「宿命と必然の巡り合わせ」追憶 近大さんの映画レビュー(感想・評価)
宿命と必然の巡り合わせ
タイトルはバーブラ・ストライザンドとロバート・レッドフォード共演の名作、内容はクリント・イーストウッド監督の「ミスティック・リバー」を彷彿。
演出も演技も音楽もベタで古臭く、コテコテの昭和臭を漂わせ、この手の作品が好みか否かで分かれそうだが、邦画らしい邦画になっている。
ある殺人事件の被害者、容疑者、刑事として再会した幼馴染みの3人の男。
彼らには少年時代、ある秘密があった…。
まず、サスペンス・ミステリーを期待すると微妙だろう。
はっきり言って刑事たちは何だか間抜けで、捜査としても生温い。
予告編でも流れているダッシュ・シーン。
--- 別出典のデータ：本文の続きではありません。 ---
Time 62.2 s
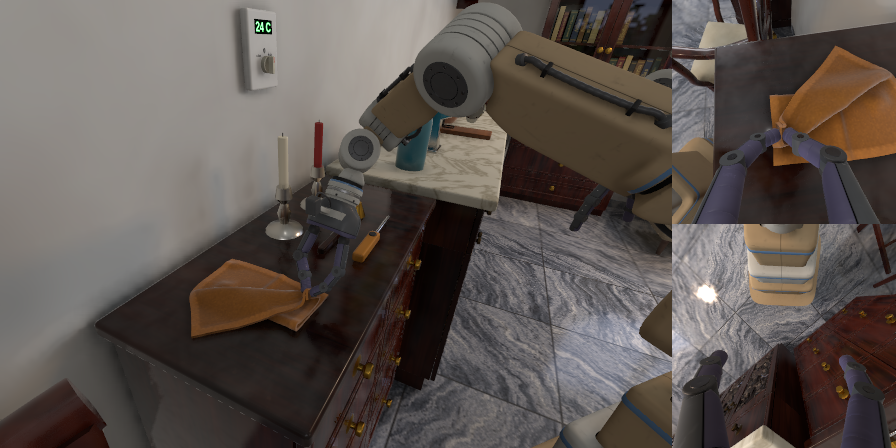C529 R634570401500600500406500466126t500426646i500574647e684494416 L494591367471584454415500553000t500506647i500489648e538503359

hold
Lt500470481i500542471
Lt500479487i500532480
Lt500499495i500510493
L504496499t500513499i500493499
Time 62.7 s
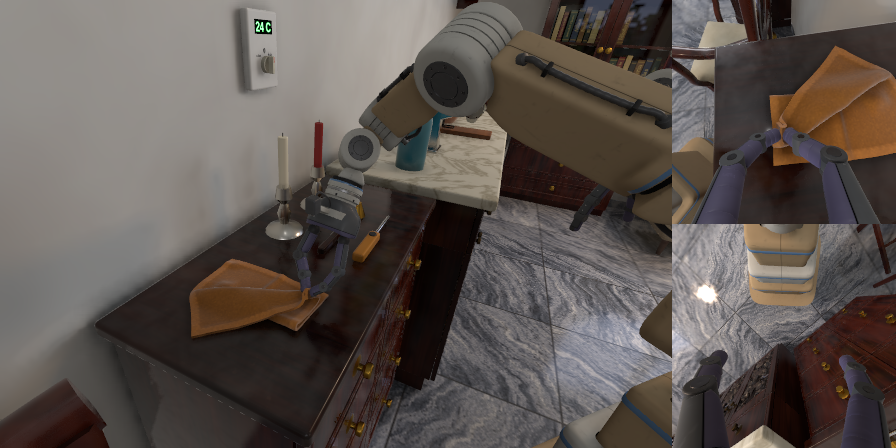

刑事・岡田が逃げる容疑者・小栗を追うみたいに見えるけど、実は全然違う。(あれは詐偽だよ~!(>_<))
事件解決も真犯人もびっくりするくらい拍子抜け。殺された被害者・柄本にしてみれば、浮かばれなくやりきれない真相ではあるが。
彼らの少年時代の秘密。
これ、察しが付くと言うか、始まって5分ですぐ分かる。
つまり本作は昨年の「64」のように、上質なサスペンス・ミステリーというより、宿命と救済のヒューマン・ドラマとして見るのが正しい。
主人公の刑事・篤。
あの時の事は忘れた事はない。が、過去の事として、何もしてこなかった。
それと引き換えかのように、妻とはすれ違い、実の母とは険悪。
あの時の温もりに、自分の人生は報いているのだろうか。
疑われる啓太。
妻の妊娠、新居の建築、会社は順調。
殺された悟。
会社の経営にどん詰まりだが、家族や会社の為に奔走。
対称的だが、二人は二人なりに今の自分の人生を必死に生き、守らねばならぬものがある。
あの時の家族のような温もりを。
あの人への献身を。
腑に落ちない点もある。一人だけ殺された悟がどうしても不憫。
が、啓太の数奇な因果、篤のラストの“再会”。
亡き友やあの時あの人の事を決して忘れず、今の彼らの幸福と救済に胸打つものがあった。
岡田准一、小栗旬、柄本佑、長澤まさみ、木村文乃、安藤サクラ、吉岡秀隆、現在の日本映画界を代表する豪華実力派の共演と好演。
日本映画界のレジェンドである名コンビ、降旗康男の演出は手堅く、木村大作の叙情豊かな映像美。
見ていたらこの作品の中心には、ある大スターが居る気がした。
高倉健の映画を多く撮った降旗&木村コンビ。
生前高倉健が高く評価していたという岡田准一。
今回のコラボは偶然ではなく、高倉健が繋いだ必然の巡り合わせに違いない。
もう叶わぬ事だが、是非とも、監督・降旗康男×撮影・木村大作×主演・高倉健&岡田准一という映画を見たかった!
共感ありがとうございます。
仰る様に、
監督:降旗康男、撮影:木村大作、主演:高倉健&岡田准一という布陣で作った、格調高い、邦画らしい邦画を観たかったです。
残念です。
ー以上ー
近大さん、コメントありがとうございます。
それは確かに観てたかったですねぇ…。
確実に名作になっていたと思います!
降旗監督には、本作のような日本映画の“原風景”的な作品をこれからもつくって欲しかったので、非常に残念です…。